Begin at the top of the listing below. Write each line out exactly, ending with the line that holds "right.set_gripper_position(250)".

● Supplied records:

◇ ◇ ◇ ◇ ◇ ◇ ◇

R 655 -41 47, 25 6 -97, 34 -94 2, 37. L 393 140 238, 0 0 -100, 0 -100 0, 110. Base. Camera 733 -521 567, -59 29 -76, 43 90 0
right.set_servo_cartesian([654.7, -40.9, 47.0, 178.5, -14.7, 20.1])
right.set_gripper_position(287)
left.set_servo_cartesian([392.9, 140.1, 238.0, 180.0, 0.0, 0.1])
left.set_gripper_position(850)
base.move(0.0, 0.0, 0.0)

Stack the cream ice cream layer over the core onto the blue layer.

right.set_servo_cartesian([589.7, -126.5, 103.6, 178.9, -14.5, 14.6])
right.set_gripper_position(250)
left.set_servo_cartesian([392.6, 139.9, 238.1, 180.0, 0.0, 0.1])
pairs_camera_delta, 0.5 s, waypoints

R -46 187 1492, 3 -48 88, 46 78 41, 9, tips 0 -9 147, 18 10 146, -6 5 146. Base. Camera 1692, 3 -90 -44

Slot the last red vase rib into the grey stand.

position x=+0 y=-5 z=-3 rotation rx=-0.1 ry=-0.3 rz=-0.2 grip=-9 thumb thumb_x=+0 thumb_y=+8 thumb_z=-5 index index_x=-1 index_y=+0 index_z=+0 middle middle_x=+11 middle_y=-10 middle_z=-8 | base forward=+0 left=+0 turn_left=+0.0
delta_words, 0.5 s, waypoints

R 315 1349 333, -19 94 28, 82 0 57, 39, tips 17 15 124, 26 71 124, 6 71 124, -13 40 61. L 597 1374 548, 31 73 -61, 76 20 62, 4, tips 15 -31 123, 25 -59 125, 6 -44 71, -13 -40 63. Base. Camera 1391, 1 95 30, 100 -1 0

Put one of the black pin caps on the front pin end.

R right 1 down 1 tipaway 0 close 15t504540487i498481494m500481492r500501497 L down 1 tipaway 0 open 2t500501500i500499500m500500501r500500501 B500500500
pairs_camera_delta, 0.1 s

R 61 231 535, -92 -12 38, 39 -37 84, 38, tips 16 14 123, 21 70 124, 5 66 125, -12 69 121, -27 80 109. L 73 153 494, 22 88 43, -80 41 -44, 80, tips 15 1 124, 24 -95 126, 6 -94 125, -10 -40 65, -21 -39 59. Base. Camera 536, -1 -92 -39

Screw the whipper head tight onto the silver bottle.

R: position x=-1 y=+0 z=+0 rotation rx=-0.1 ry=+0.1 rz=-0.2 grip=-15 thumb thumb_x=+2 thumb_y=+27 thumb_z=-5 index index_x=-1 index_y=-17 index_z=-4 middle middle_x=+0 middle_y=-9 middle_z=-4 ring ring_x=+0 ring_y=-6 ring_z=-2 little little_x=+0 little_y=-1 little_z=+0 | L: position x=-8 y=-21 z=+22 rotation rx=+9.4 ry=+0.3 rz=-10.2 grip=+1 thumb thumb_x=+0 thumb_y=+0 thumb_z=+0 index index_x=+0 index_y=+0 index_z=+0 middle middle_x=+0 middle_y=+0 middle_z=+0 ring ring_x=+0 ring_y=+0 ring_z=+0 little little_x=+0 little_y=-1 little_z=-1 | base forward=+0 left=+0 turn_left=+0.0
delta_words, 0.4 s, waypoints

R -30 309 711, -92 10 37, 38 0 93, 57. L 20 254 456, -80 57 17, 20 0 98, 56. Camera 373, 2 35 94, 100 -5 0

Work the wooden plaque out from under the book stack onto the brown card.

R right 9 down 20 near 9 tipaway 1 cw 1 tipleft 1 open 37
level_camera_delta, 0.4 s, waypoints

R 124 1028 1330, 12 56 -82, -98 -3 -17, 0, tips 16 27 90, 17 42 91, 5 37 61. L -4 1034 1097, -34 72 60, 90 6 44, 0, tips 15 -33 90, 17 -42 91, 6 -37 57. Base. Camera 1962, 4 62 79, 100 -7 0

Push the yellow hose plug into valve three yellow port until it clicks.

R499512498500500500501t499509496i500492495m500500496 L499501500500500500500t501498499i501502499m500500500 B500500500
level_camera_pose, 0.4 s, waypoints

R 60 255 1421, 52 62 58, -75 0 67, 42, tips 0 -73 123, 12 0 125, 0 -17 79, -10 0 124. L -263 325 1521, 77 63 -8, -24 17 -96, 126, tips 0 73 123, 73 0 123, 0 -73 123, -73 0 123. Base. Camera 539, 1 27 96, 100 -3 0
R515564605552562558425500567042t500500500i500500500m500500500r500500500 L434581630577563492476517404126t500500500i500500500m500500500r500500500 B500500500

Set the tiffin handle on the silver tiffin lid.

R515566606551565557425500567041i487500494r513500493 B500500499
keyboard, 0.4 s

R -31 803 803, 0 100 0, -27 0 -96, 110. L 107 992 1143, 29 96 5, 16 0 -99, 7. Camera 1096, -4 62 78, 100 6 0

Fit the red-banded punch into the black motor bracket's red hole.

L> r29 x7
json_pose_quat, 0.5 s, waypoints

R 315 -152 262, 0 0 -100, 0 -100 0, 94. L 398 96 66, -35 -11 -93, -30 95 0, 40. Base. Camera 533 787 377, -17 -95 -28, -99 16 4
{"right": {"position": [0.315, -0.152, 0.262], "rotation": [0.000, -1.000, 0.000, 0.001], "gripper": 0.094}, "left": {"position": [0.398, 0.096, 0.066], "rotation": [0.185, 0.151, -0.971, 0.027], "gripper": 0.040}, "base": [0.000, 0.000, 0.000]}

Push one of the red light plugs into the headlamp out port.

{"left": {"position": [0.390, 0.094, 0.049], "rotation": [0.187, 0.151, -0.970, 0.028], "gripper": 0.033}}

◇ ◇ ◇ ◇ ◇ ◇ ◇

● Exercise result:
R 655 -41 47, 25 6 -97, 34 -94 2, 37. L 393 140 238, 0 0 -100, 0 -100 0, 110. Base. Camera 733 -521 567, -59 29 -76, 43 90 0
right.set_servo_cartesian([654.7, -40.9, 47.0, 178.5, -14.7, 20.1])
right.set_gripper_position(287)
left.set_servo_cartesian([392.9, 140.1, 238.0, 180.0, 0.0, 0.1])
left.set_gripper_position(850)
base.move(0.0, 0.0, 0.0)

Stack the cream ice cream layer over the core onto the blue layer.

right.set_servo_cartesian([589.7, -126.5, 103.6, 178.9, -14.5, 14.6])
right.set_gripper_position(250)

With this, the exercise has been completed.